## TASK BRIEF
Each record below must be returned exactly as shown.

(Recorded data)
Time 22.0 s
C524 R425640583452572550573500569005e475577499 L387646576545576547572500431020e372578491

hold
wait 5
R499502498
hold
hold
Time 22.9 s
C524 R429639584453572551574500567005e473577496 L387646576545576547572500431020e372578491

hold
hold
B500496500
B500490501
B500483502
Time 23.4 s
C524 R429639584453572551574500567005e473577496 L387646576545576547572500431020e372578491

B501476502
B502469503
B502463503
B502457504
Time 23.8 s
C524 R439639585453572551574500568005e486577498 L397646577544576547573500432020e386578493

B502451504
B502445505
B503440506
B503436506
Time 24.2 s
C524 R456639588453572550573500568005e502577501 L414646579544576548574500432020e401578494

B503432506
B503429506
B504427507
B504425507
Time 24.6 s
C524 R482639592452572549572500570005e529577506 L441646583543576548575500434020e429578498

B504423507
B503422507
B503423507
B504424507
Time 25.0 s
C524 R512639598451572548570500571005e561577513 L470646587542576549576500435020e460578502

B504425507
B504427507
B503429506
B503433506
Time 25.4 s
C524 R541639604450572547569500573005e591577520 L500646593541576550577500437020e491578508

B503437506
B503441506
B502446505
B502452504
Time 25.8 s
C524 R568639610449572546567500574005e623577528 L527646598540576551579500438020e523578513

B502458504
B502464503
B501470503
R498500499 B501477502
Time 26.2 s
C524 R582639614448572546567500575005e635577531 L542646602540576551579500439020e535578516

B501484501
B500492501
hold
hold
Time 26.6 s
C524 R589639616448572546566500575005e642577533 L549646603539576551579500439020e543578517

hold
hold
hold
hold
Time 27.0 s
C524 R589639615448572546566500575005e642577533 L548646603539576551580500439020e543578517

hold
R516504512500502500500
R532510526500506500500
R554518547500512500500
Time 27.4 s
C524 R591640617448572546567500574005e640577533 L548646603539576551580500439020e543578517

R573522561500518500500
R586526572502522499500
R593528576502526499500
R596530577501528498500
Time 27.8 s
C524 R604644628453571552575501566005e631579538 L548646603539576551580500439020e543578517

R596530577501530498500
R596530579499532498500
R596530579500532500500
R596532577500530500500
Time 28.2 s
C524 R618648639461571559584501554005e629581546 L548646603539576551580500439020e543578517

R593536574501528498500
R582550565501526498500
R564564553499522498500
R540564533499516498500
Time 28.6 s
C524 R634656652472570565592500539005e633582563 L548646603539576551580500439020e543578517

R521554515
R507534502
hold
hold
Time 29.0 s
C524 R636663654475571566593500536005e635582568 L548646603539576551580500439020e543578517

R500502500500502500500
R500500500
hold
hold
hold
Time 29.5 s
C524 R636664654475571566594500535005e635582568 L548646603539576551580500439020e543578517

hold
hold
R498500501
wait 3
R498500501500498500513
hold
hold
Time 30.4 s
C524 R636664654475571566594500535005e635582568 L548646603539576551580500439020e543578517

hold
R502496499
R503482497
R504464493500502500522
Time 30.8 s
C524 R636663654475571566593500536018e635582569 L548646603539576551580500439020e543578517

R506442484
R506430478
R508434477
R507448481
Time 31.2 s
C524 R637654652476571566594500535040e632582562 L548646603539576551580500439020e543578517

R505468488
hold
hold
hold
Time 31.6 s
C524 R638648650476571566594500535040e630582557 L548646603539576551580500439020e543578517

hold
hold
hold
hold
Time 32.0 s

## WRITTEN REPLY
Time 22.0 s
C524 R425640583452572550573500569005e475577499 L387646576545576547572500431020e372578491

hold
wait 5
R499502498
hold
hold
Time 22.9 s
C524 R429639584453572551574500567005e473577496 L387646576545576547572500431020e372578491

hold
hold
B500496500
B500490501
B500483502
Time 23.4 s
C524 R429639584453572551574500567005e473577496 L387646576545576547572500431020e372578491

B501476502
B502469503
B502463503
B502457504
Time 23.8 s
C524 R439639585453572551574500568005e486577498 L397646577544576547573500432020e386578493

B502451504
B502445505
B503440506
B503436506
Time 24.2 s
C524 R456639588453572550573500568005e502577501 L414646579544576548574500432020e401578494

B503432506
B503429506
B504427507
B504425507
Time 24.6 s
C524 R482639592452572549572500570005e529577506 L441646583543576548575500434020e429578498

B504423507
B503422507
B503423507
B504424507
Time 25.0 s
C524 R512639598451572548570500571005e561577513 L470646587542576549576500435020e460578502

B504425507
B504427507
B503429506
B503433506
Time 25.4 s
C524 R541639604450572547569500573005e591577520 L500646593541576550577500437020e491578508

B503437506
B503441506
B502446505
B502452504
Time 25.8 s
C524 R568639610449572546567500574005e623577528 L527646598540576551579500438020e523578513

B502458504
B502464503
B501470503
R498500499 B501477502
Time 26.2 s
C524 R582639614448572546567500575005e635577531 L542646602540576551579500439020e535578516

B501484501
B500492501
hold
hold
Time 26.6 s
C524 R589639616448572546566500575005e642577533 L549646603539576551579500439020e543578517

hold
hold
hold
hold
Time 27.0 s
C524 R589639615448572546566500575005e642577533 L548646603539576551580500439020e543578517

hold
R516504512500502500500
R532510526500506500500
R554518547500512500500
Time 27.4 s
C524 R591640617448572546567500574005e640577533 L548646603539576551580500439020e543578517

R573522561500518500500
R586526572502522499500
R593528576502526499500
R596530577501528498500
Time 27.8 s
C524 R604644628453571552575501566005e631579538 L548646603539576551580500439020e543578517

R596530577501530498500
R596530579499532498500
R596530579500532500500
R596532577500530500500
Time 28.2 s
C524 R618648639461571559584501554005e629581546 L548646603539576551580500439020e543578517

R593536574501528498500
R582550565501526498500
R564564553499522498500
R540564533499516498500
Time 28.6 s
C524 R634656652472570565592500539005e633582563 L548646603539576551580500439020e543578517

R521554515
R507534502
hold
hold
Time 29.0 s
C524 R636663654475571566593500536005e635582568 L548646603539576551580500439020e543578517

R500502500500502500500
R500500500
hold
hold
hold
Time 29.5 s
C524 R636664654475571566594500535005e635582568 L548646603539576551580500439020e543578517

hold
hold
R498500501
wait 3
R498500501500498500513
hold
hold
Time 30.4 s
C524 R636664654475571566594500535005e635582568 L548646603539576551580500439020e543578517

hold
R502496499
R503482497
R504464493500502500522
Time 30.8 s
C524 R636663654475571566593500536018e635582569 L548646603539576551580500439020e543578517

R506442484
R506430478
R508434477
R507448481
Time 31.2 s
C524 R637654652476571566594500535040e632582562 L548646603539576551580500439020e543578517

R505468488
hold
hold
hold
Time 31.6 s
C524 R638648650476571566594500535040e630582557 L548646603539576551580500439020e543578517

hold
hold
hold
hold
Time 32.0 s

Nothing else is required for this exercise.